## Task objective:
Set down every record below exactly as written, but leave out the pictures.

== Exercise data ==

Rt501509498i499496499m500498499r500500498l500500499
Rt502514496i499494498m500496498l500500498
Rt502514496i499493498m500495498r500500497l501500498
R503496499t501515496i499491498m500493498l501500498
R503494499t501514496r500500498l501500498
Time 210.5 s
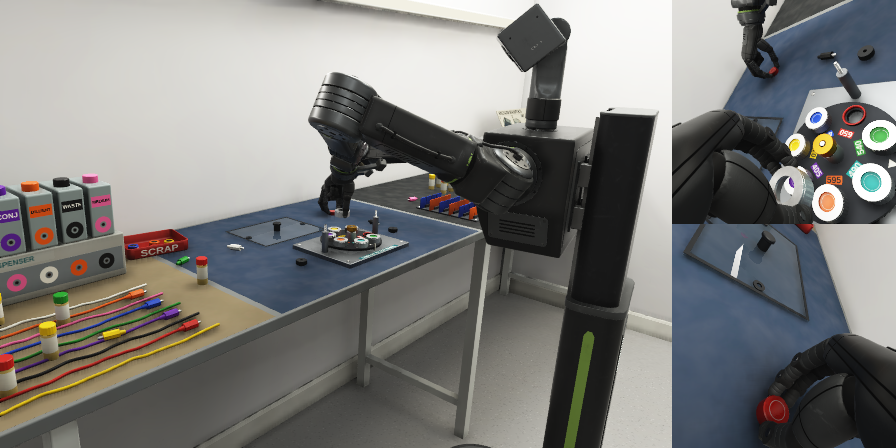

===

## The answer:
Rt501509498i499496499m500498499r500500498l500500499
Rt502514496i499494498m500496498l500500498
Rt502514496i499493498m500495498r500500497l501500498
R503496499t501515496i499491498m500493498l501500498
R503494499t501514496r500500498l501500498
Time 210.5 s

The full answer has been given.